桃太郎【Gulen】
「なんと禍々しい・・・。」
乙姫が扇子を構え、顔をしかめる。
「名に恥ずべきことを承知しておりますが、私はあまり妖術には精通しておりません。ですが、この者のもつ怪しい気配は感じ取れます。」
悟空も如意棒を構える。
「怪しいとか、禍々しいとか良く分からないが、勝負するなら相手になるぜ!」
金太郎も鉞を振り上げた。
「お前の父は言うだろう。『鬼などこの世にはいない』・・・と。」
「申しておりました。私もあなた様を見るまでは、そう考えておりました。悲しきことです。」
ヤマタノオロチ・・・生きているのならば、一度きちんと挨拶をして見たいと思うておりました。
このような形でしか会えぬこと、とても悲しく思います。
桃太郎は神剣を構える。
いざ尋常に勝負。
父の怨念、この桃太郎が一心に受け止めようぞ!
ヤマタノオロチは剣を抜く。
そして、背後から再び現れる八つの蛇の首。
「やったんじゃなかったのか?」
金太郎が叫ぶが・・・。
「アレは、マヤカシです。
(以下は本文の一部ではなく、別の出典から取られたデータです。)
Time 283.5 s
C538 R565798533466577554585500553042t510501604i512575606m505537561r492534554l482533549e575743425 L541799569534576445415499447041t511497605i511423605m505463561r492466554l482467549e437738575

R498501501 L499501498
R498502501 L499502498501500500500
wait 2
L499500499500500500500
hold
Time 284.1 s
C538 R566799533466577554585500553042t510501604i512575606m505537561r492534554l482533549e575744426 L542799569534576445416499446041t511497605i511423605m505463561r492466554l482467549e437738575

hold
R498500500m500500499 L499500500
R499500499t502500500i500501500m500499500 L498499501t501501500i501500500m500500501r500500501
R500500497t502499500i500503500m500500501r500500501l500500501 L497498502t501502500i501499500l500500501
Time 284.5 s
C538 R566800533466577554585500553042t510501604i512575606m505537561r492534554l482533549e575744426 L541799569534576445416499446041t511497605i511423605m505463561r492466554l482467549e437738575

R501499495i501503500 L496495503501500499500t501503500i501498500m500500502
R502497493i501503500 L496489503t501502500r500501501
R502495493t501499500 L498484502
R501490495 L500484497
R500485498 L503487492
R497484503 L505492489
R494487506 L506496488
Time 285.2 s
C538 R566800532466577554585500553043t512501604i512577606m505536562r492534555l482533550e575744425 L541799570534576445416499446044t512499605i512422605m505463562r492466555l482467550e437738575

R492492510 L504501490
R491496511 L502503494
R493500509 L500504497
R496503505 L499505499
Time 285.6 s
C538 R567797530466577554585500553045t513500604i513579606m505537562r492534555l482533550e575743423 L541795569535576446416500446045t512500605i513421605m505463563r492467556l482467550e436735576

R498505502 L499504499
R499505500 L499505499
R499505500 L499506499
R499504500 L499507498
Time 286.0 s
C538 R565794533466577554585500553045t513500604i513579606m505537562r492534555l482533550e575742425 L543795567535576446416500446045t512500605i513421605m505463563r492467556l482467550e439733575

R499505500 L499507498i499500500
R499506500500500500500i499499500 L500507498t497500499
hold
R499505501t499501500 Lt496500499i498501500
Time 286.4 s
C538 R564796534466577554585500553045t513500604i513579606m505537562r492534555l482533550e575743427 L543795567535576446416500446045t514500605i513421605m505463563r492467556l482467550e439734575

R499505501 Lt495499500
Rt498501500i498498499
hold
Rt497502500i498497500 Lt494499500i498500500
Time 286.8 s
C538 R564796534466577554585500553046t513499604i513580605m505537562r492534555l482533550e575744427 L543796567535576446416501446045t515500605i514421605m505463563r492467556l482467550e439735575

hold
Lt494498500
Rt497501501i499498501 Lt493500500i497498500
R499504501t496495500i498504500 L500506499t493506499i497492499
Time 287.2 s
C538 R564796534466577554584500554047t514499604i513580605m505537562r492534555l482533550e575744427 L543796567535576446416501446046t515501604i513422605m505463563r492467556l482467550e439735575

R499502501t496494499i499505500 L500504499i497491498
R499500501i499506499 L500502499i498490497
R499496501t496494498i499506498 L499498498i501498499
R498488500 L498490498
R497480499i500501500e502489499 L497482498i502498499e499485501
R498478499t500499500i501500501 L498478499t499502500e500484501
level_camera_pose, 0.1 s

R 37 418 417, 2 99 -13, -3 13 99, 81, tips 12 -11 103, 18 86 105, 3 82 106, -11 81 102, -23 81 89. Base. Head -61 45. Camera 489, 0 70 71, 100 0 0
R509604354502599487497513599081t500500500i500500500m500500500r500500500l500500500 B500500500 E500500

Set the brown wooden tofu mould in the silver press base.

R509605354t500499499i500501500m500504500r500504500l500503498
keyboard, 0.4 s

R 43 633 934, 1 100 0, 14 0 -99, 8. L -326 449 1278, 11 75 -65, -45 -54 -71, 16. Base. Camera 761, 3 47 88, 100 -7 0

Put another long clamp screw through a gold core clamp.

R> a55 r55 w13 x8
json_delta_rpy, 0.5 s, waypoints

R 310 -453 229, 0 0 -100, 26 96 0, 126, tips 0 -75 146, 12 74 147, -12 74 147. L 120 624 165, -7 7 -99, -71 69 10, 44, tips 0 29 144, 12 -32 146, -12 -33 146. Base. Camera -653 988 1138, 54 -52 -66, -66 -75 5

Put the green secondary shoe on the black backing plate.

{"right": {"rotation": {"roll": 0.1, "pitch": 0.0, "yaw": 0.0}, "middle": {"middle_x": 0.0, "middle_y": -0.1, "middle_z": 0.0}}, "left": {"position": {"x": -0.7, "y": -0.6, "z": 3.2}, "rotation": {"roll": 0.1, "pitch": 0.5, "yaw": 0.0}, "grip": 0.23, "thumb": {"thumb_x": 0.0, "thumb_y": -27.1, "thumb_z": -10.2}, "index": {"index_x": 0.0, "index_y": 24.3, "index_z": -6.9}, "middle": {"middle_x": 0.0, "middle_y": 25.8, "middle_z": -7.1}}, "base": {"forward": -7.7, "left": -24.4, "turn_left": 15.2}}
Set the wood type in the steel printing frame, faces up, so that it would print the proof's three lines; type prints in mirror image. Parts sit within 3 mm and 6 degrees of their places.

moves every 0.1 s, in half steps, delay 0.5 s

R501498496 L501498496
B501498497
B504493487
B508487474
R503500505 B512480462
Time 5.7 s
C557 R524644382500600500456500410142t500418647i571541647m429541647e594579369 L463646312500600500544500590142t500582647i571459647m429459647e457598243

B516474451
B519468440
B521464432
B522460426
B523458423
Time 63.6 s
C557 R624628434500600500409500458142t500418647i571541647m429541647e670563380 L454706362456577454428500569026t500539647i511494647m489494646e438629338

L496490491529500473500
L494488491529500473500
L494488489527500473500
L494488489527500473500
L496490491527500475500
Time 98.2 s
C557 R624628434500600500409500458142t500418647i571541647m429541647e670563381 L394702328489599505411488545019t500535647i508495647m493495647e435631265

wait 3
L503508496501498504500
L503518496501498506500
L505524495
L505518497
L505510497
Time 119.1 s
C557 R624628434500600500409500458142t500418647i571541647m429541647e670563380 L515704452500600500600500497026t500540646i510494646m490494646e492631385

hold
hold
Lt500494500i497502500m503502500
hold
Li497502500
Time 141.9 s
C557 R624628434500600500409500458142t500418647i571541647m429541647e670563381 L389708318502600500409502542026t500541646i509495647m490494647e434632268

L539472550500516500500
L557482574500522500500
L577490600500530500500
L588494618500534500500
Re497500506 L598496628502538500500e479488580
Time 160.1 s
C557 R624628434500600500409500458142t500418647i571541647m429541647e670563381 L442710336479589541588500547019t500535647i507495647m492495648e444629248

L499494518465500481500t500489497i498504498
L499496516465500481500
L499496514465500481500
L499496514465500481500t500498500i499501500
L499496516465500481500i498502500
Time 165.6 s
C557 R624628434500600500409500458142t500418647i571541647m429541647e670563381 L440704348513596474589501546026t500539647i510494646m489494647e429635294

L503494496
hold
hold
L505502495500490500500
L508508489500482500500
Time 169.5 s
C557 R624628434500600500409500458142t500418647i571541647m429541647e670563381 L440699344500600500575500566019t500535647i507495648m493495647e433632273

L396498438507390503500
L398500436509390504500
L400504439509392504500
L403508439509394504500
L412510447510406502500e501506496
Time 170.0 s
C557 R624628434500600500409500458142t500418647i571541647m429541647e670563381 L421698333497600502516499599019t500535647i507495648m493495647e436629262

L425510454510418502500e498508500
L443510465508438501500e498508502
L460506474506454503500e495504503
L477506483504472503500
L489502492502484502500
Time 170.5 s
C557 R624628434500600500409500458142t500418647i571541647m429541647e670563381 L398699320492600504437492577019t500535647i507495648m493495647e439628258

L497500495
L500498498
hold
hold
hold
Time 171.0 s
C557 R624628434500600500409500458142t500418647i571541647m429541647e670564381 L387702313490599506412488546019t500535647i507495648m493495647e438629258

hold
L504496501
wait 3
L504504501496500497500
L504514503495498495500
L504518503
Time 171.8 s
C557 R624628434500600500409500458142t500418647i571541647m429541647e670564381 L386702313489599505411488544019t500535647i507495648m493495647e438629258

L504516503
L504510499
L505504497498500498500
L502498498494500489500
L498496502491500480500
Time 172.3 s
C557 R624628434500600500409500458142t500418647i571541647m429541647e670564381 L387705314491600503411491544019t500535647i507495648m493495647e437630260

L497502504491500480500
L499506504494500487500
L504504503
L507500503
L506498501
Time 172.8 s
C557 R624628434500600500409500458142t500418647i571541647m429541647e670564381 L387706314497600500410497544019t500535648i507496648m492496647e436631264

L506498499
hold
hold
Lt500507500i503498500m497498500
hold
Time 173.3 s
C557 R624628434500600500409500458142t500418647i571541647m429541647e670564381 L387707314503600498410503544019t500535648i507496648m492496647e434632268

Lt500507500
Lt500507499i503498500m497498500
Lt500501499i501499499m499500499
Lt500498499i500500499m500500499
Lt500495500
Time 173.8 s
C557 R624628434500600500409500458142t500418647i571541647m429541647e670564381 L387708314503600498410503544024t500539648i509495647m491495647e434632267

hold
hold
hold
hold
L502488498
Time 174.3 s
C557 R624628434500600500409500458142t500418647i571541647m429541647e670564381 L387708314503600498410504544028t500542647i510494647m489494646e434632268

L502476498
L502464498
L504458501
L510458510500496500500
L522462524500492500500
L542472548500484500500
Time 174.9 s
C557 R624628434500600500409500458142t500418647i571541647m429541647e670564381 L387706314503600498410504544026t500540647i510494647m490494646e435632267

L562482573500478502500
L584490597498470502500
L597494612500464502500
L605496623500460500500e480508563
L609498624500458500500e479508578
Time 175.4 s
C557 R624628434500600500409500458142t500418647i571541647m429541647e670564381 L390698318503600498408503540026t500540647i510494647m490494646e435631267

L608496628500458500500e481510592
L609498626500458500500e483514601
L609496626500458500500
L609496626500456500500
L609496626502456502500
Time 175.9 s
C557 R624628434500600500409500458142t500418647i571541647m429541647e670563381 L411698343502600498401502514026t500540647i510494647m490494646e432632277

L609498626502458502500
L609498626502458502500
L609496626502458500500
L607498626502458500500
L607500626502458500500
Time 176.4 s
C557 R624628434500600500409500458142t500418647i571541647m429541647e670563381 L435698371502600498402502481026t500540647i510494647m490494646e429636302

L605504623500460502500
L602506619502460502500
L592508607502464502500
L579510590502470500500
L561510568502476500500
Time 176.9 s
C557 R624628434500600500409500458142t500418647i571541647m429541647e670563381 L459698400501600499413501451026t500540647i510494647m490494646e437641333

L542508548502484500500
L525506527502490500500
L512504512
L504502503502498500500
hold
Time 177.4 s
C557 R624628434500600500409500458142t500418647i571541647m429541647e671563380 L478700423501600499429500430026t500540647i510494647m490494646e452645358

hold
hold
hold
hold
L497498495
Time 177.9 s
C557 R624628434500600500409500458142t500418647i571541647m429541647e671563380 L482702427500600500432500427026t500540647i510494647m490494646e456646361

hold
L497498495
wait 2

お気づきにならなかったのですか?」
乙姫、あまりいじめるな。
金太郎は力はあるが、頭は弱いのだ。
「なんにせよ、我々にも相手を用意してくれるとは、ありがたい話です。ここまで来て、主たちの真剣勝負を眺めているだけでは、退屈ですからね。」
悟空は如意棒を構え、にやりと笑った。
「そなたの未練、この桃太郎と、イヌ、サル、キジが、必ずや退治して見せようぞ!」
「スサノオウのガキが吼えるか!」
いざ、尋常に勝負。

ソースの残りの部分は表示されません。